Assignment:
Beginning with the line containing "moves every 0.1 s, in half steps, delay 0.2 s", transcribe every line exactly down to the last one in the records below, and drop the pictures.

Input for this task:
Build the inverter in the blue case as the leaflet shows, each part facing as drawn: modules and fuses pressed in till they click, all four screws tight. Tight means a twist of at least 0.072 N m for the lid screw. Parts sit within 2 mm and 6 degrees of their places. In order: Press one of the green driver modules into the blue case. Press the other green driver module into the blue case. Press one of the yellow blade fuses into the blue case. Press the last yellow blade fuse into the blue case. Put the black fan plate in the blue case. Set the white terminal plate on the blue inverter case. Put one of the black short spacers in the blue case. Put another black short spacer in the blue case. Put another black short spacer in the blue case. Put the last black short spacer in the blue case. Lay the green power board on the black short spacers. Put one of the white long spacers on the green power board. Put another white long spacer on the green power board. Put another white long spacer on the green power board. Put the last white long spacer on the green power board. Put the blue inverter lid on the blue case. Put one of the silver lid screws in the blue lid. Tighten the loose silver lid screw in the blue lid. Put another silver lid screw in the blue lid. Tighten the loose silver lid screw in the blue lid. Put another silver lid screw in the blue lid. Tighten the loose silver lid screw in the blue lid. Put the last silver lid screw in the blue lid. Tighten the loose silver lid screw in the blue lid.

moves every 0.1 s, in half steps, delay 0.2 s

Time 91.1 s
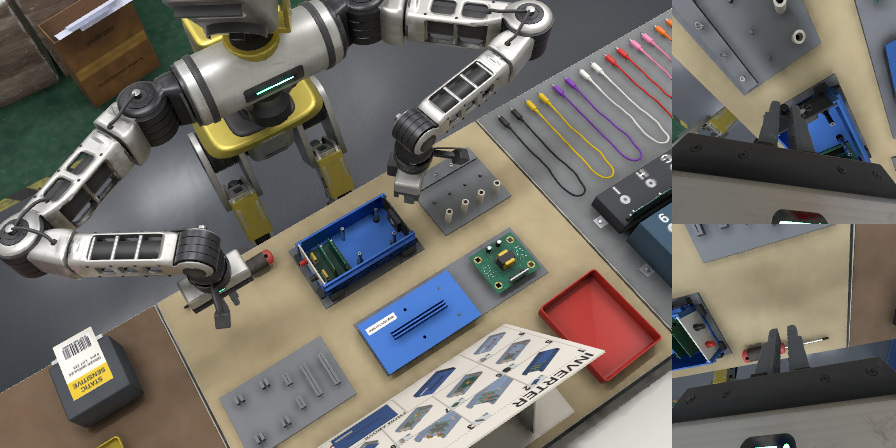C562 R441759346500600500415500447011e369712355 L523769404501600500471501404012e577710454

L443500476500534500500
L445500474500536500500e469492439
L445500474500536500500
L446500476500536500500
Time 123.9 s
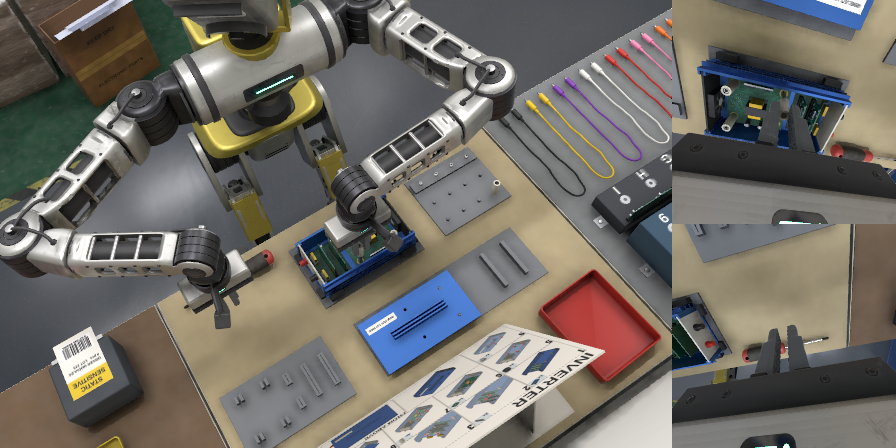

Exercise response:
moves every 0.1 s, in half steps, delay 0.2 s

Time 91.1 s
C562 R441759346500600500415500447011e369712355 L523769404501600500471501404012e577710454

L443500476500534500500
L445500474500536500500e469492439
L445500474500536500500
L446500476500536500500
Time 123.9 s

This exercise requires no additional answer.